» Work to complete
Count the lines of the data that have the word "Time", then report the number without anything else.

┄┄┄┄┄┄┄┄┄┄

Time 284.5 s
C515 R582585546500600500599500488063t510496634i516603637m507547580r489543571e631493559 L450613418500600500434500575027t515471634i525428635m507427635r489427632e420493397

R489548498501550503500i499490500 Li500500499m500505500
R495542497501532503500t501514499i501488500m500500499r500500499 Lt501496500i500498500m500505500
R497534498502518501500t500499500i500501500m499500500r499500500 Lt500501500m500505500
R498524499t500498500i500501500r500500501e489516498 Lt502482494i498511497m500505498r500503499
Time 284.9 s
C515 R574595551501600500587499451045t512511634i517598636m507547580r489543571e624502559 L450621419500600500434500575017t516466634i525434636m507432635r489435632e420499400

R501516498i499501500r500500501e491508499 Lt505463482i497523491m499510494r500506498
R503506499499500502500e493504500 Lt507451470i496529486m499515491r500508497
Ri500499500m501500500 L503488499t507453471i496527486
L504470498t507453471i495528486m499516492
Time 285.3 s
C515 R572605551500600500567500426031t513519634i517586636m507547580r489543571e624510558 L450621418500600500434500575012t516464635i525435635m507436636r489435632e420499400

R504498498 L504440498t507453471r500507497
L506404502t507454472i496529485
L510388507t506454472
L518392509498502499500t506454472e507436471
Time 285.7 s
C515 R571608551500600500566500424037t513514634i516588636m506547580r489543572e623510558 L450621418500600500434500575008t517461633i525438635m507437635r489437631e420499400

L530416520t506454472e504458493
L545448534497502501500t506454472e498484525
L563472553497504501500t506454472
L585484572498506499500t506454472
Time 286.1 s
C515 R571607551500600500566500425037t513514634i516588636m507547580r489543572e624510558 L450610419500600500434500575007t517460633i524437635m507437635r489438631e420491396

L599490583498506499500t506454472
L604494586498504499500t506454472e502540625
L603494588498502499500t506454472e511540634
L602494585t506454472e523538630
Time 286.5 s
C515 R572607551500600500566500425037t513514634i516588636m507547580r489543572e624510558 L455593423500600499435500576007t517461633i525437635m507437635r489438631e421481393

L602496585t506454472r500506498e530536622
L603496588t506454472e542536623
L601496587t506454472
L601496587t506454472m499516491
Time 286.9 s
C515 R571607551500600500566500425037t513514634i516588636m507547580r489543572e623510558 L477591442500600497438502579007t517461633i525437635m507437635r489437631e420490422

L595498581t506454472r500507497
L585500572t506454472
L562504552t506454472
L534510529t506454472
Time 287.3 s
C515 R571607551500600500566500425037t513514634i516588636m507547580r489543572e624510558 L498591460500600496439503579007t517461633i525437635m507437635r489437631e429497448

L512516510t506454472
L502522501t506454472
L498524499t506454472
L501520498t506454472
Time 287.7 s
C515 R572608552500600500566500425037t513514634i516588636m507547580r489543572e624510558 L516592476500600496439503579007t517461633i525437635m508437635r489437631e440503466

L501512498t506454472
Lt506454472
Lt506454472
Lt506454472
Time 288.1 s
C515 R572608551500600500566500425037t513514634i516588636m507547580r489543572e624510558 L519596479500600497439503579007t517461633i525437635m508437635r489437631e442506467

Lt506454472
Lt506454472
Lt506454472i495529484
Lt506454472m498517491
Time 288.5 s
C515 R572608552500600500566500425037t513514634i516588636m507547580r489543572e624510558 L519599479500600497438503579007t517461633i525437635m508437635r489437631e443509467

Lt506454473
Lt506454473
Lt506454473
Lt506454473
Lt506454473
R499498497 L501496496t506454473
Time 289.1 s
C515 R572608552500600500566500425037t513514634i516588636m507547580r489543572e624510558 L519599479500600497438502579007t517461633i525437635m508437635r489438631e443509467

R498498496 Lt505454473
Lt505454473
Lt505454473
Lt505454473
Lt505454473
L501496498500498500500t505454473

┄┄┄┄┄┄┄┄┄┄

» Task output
12